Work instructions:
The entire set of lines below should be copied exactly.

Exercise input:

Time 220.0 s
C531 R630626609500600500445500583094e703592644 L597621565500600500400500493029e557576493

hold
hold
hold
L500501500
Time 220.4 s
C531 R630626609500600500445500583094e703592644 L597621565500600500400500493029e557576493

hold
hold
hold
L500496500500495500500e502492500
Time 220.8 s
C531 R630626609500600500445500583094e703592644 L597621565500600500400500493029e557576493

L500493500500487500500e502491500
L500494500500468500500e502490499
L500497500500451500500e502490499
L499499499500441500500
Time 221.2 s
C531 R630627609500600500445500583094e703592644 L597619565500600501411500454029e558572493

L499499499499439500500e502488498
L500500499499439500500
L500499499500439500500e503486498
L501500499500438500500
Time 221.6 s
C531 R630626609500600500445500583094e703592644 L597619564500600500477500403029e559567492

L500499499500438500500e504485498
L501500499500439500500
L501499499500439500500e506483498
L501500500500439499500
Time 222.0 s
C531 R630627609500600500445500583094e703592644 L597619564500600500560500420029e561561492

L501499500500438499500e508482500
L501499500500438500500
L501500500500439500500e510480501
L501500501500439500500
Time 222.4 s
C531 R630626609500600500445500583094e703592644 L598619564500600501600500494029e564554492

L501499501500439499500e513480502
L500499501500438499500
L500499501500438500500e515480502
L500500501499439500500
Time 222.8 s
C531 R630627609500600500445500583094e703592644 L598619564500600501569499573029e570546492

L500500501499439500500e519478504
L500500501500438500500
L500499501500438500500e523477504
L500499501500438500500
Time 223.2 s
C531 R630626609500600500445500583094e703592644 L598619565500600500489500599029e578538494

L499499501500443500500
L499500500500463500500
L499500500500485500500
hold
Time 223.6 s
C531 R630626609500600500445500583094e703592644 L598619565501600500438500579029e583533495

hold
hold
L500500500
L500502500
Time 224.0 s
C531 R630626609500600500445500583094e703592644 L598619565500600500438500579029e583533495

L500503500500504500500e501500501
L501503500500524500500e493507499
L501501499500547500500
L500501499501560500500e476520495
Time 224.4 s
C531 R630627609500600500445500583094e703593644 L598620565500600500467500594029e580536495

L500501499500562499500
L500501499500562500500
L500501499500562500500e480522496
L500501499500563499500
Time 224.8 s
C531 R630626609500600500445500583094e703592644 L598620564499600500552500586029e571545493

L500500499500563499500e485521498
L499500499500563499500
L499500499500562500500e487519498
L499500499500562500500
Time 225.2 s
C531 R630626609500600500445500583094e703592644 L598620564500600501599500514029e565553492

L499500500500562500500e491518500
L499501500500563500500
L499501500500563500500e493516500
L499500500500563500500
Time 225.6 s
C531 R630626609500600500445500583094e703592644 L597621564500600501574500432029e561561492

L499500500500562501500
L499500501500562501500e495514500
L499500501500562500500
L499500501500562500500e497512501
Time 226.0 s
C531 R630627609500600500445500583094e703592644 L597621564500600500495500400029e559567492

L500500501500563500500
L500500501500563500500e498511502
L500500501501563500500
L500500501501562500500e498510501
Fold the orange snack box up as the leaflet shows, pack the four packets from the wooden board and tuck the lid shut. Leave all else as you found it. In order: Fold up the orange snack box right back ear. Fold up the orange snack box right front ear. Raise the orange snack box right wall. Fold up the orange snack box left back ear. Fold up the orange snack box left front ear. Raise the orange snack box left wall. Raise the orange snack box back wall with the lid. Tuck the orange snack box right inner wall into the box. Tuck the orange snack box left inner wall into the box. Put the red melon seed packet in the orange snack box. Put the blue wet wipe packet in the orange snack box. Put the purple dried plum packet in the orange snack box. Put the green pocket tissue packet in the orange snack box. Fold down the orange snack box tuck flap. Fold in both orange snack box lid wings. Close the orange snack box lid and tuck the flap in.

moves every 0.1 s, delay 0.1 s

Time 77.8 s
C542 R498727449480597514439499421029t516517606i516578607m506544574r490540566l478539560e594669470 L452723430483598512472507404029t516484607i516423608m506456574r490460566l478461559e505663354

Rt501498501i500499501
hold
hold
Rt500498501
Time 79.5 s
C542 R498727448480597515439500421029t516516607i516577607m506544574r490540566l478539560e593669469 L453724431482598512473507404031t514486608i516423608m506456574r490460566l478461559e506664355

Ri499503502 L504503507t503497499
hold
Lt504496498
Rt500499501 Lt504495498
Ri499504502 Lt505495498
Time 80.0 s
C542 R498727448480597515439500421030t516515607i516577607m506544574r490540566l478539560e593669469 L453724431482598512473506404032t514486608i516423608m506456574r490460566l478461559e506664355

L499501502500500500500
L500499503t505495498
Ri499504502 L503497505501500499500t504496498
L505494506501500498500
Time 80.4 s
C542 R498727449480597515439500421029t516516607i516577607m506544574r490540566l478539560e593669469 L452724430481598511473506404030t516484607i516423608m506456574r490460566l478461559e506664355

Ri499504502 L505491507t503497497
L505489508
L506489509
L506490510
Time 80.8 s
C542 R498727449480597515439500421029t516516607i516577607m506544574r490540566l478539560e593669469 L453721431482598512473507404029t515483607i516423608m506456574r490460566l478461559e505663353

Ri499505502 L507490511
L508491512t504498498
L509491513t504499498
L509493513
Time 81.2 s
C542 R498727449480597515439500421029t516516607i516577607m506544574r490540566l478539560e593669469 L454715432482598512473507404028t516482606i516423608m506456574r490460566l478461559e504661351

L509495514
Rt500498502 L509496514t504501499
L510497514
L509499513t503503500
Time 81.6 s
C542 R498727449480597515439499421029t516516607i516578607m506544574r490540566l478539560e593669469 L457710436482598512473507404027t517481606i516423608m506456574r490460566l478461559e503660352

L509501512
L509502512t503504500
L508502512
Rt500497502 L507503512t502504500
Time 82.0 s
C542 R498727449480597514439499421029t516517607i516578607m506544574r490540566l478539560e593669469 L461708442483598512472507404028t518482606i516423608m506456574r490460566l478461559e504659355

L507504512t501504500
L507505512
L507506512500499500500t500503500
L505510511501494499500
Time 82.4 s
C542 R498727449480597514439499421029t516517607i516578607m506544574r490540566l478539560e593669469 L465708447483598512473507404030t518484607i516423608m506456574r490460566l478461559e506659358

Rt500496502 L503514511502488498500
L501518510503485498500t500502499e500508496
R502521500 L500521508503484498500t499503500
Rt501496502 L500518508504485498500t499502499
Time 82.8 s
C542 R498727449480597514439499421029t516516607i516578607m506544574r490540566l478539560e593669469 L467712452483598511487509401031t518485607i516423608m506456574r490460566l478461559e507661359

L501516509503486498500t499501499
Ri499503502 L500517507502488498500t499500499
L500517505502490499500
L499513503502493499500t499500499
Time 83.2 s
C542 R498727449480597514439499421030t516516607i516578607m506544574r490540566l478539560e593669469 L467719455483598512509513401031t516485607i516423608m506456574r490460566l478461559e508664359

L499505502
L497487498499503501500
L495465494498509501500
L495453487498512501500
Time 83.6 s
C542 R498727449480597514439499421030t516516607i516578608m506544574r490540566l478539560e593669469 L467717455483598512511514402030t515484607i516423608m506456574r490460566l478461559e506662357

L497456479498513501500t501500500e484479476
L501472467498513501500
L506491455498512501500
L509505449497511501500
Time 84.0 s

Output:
Time 220.0 s
C531 R630626609500600500445500583094e703592644 L597621565500600500400500493029e557576493

hold
hold
hold
L500501500
Time 220.4 s
C531 R630626609500600500445500583094e703592644 L597621565500600500400500493029e557576493

hold
hold
hold
L500496500500495500500e502492500
Time 220.8 s
C531 R630626609500600500445500583094e703592644 L597621565500600500400500493029e557576493

L500493500500487500500e502491500
L500494500500468500500e502490499
L500497500500451500500e502490499
L499499499500441500500
Time 221.2 s
C531 R630627609500600500445500583094e703592644 L597619565500600501411500454029e558572493

L499499499499439500500e502488498
L500500499499439500500
L500499499500439500500e503486498
L501500499500438500500
Time 221.6 s
C531 R630626609500600500445500583094e703592644 L597619564500600500477500403029e559567492

L500499499500438500500e504485498
L501500499500439500500
L501499499500439500500e506483498
L501500500500439499500
Time 222.0 s
C531 R630627609500600500445500583094e703592644 L597619564500600500560500420029e561561492

L501499500500438499500e508482500
L501499500500438500500
L501500500500439500500e510480501
L501500501500439500500
Time 222.4 s
C531 R630626609500600500445500583094e703592644 L598619564500600501600500494029e564554492

L501499501500439499500e513480502
L500499501500438499500
L500499501500438500500e515480502
L500500501499439500500
Time 222.8 s
C531 R630627609500600500445500583094e703592644 L598619564500600501569499573029e570546492

L500500501499439500500e519478504
L500500501500438500500
L500499501500438500500e523477504
L500499501500438500500
Time 223.2 s
C531 R630626609500600500445500583094e703592644 L598619565500600500489500599029e578538494

L499499501500443500500
L499500500500463500500
L499500500500485500500
hold
Time 223.6 s
C531 R630626609500600500445500583094e703592644 L598619565501600500438500579029e583533495

hold
hold
L500500500
L500502500
Time 224.0 s
C531 R630626609500600500445500583094e703592644 L598619565500600500438500579029e583533495

L500503500500504500500e501500501
L501503500500524500500e493507499
L501501499500547500500
L500501499501560500500e476520495
Time 224.4 s
C531 R630627609500600500445500583094e703593644 L598620565500600500467500594029e580536495

L500501499500562499500
L500501499500562500500
L500501499500562500500e480522496
L500501499500563499500
Time 224.8 s
C531 R630626609500600500445500583094e703592644 L598620564499600500552500586029e571545493

L500500499500563499500e485521498
L499500499500563499500
L499500499500562500500e487519498
L499500499500562500500
Time 225.2 s
C531 R630626609500600500445500583094e703592644 L598620564500600501599500514029e565553492

L499500500500562500500e491518500
L499501500500563500500
L499501500500563500500e493516500
L499500500500563500500
Time 225.6 s
C531 R630626609500600500445500583094e703592644 L597621564500600501574500432029e561561492

L499500500500562501500
L499500501500562501500e495514500
L499500501500562500500
L499500501500562500500e497512501
Time 226.0 s
C531 R630627609500600500445500583094e703592644 L597621564500600500495500400029e559567492

L500500501500563500500
L500500501500563500500e498511502
L500500501501563500500
L500500501501562500500e498510501
Fold the orange snack box up as the leaflet shows, pack the four packets from the wooden board and tuck the lid shut. Leave all else as you found it. In order: Fold up the orange snack box right back ear. Fold up the orange snack box right front ear. Raise the orange snack box right wall. Fold up the orange snack box left back ear. Fold up the orange snack box left front ear. Raise the orange snack box left wall. Raise the orange snack box back wall with the lid. Tuck the orange snack box right inner wall into the box. Tuck the orange snack box left inner wall into the box. Put the red melon seed packet in the orange snack box. Put the blue wet wipe packet in the orange snack box. Put the purple dried plum packet in the orange snack box. Put the green pocket tissue packet in the orange snack box. Fold down the orange snack box tuck flap. Fold in both orange snack box lid wings. Close the orange snack box lid and tuck the flap in.

moves every 0.1 s, delay 0.1 s

Time 77.8 s
C542 R498727449480597514439499421029t516517606i516578607m506544574r490540566l478539560e594669470 L452723430483598512472507404029t516484607i516423608m506456574r490460566l478461559e505663354

Rt501498501i500499501
hold
hold
Rt500498501
Time 79.5 s
C542 R498727448480597515439500421029t516516607i516577607m506544574r490540566l478539560e593669469 L453724431482598512473507404031t514486608i516423608m506456574r490460566l478461559e506664355

Ri499503502 L504503507t503497499
hold
Lt504496498
Rt500499501 Lt504495498
Ri499504502 Lt505495498
Time 80.0 s
C542 R498727448480597515439500421030t516515607i516577607m506544574r490540566l478539560e593669469 L453724431482598512473506404032t514486608i516423608m506456574r490460566l478461559e506664355

L499501502500500500500
L500499503t505495498
Ri499504502 L503497505501500499500t504496498
L505494506501500498500
Time 80.4 s
C542 R498727449480597515439500421029t516516607i516577607m506544574r490540566l478539560e593669469 L452724430481598511473506404030t516484607i516423608m506456574r490460566l478461559e506664355

Ri499504502 L505491507t503497497
L505489508
L506489509
L506490510
Time 80.8 s
C542 R498727449480597515439500421029t516516607i516577607m506544574r490540566l478539560e593669469 L453721431482598512473507404029t515483607i516423608m506456574r490460566l478461559e505663353

Ri499505502 L507490511
L508491512t504498498
L509491513t504499498
L509493513
Time 81.2 s
C542 R498727449480597515439500421029t516516607i516577607m506544574r490540566l478539560e593669469 L454715432482598512473507404028t516482606i516423608m506456574r490460566l478461559e504661351

L509495514
Rt500498502 L509496514t504501499
L510497514
L509499513t503503500
Time 81.6 s
C542 R498727449480597515439499421029t516516607i516578607m506544574r490540566l478539560e593669469 L457710436482598512473507404027t517481606i516423608m506456574r490460566l478461559e503660352

L509501512
L509502512t503504500
L508502512
Rt500497502 L507503512t502504500
Time 82.0 s
C542 R498727449480597514439499421029t516517607i516578607m506544574r490540566l478539560e593669469 L461708442483598512472507404028t518482606i516423608m506456574r490460566l478461559e504659355

L507504512t501504500
L507505512
L507506512500499500500t500503500
L505510511501494499500
Time 82.4 s
C542 R498727449480597514439499421029t516517607i516578607m506544574r490540566l478539560e593669469 L465708447483598512473507404030t518484607i516423608m506456574r490460566l478461559e506659358

Rt500496502 L503514511502488498500
L501518510503485498500t500502499e500508496
R502521500 L500521508503484498500t499503500
Rt501496502 L500518508504485498500t499502499
Time 82.8 s
C542 R498727449480597514439499421029t516516607i516578607m506544574r490540566l478539560e593669469 L467712452483598511487509401031t518485607i516423608m506456574r490460566l478461559e507661359

L501516509503486498500t499501499
Ri499503502 L500517507502488498500t499500499
L500517505502490499500
L499513503502493499500t499500499
Time 83.2 s
C542 R498727449480597514439499421030t516516607i516578607m506544574r490540566l478539560e593669469 L467719455483598512509513401031t516485607i516423608m506456574r490460566l478461559e508664359

L499505502
L497487498499503501500
L495465494498509501500
L495453487498512501500
Time 83.6 s
C542 R498727449480597514439499421030t516516607i516578608m506544574r490540566l478539560e593669469 L467717455483598512511514402030t515484607i516423608m506456574r490460566l478461559e506662357

L497456479498513501500t501500500e484479476
L501472467498513501500
L506491455498512501500
L509505449497511501500
Time 84.0 s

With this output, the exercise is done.